Over the last few months, I’ve started to use Weka more and more. Weka is a toolkit, written in Java, that I use to create models with which to make classifications on data sets.

It features a wide variety of different machine learning algorithms (although I’ve used the logistic regressions and Bayesian networks most) which can be trained on data in order to make classifications (or ‘predictions’) for sets of instances.

Weka comes as a GUI application and also as a library of classes for use from the command line or in Java applications. I needed to use it to create some large models and several smaller ones, and using the GUI version makes the process of training the model, testing it with data and parsing the classifications a bit clunky. I needed to automate the process a bit more.

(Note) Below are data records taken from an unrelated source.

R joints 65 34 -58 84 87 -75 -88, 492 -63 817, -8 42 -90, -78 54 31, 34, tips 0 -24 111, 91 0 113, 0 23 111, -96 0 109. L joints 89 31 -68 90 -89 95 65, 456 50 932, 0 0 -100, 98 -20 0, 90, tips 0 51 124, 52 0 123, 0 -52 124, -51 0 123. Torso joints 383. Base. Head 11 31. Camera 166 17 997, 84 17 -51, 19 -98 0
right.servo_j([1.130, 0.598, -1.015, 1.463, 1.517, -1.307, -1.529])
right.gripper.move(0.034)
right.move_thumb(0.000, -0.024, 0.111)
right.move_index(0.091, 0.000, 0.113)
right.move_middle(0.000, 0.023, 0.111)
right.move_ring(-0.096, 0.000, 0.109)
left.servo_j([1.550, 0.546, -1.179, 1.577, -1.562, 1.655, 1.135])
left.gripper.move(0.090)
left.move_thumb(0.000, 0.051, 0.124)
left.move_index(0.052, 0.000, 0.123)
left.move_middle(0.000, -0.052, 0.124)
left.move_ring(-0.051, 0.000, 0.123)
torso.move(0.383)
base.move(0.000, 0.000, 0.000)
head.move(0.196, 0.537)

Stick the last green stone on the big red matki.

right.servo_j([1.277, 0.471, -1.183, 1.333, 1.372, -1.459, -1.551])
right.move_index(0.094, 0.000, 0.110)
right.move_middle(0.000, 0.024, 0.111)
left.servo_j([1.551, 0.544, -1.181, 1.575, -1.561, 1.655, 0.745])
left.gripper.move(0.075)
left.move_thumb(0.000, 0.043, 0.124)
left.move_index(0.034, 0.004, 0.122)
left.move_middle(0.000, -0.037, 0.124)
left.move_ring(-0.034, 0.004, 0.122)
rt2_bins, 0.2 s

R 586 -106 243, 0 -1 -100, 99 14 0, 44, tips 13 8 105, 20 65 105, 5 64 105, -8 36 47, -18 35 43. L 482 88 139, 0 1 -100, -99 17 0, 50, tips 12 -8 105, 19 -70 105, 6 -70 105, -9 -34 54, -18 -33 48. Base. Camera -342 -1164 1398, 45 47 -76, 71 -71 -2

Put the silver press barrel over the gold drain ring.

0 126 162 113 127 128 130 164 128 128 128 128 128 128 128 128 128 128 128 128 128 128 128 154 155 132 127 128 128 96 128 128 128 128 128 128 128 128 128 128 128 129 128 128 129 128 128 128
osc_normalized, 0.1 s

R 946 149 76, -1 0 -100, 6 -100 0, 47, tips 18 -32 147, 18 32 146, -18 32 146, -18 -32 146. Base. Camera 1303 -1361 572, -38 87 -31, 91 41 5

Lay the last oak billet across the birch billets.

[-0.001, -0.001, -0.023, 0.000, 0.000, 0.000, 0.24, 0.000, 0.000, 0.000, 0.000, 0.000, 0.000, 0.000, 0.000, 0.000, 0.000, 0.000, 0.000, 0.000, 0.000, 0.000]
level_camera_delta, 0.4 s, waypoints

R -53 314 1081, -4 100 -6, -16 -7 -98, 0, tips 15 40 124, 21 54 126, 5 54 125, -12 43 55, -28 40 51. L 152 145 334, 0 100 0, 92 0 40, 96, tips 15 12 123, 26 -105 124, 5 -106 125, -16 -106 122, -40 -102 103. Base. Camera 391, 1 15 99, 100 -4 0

Nearly all of the development work for my PhD has been in Python, and it’d be nice to just plug in some machine learning processes over my existing code. Whilst there are some wrappers for Weka written for Python (this project, PyWeka, etc.), most of them feel unfinished, are under-documented or are essentially just instructions on how to use Jython.

So, I started work on WekaPy, a simple wrapper that allows efficient and Python-friendly integration with Weka. It basically just involves subprocesses to execute Weka from the command line, but also includes several areas of functionality aimed to provide more of a seamless and simple experience to the user.

I haven’t got round to writing proper documentation yet, but most of the current functionality is explained and demo’d through examples here. Below is an example demonstrating its ease of use.

model = Model(classifier_type = "bayes.BayesNet")
model.train(training_file = "train.arff")
model.test(test_file = "test.arff")

All that is needed is to instantiate the model with your desired classifier, train it with some training data and then test it against your test data. The predictions can then be easily extracted from the model as shown in the documentation.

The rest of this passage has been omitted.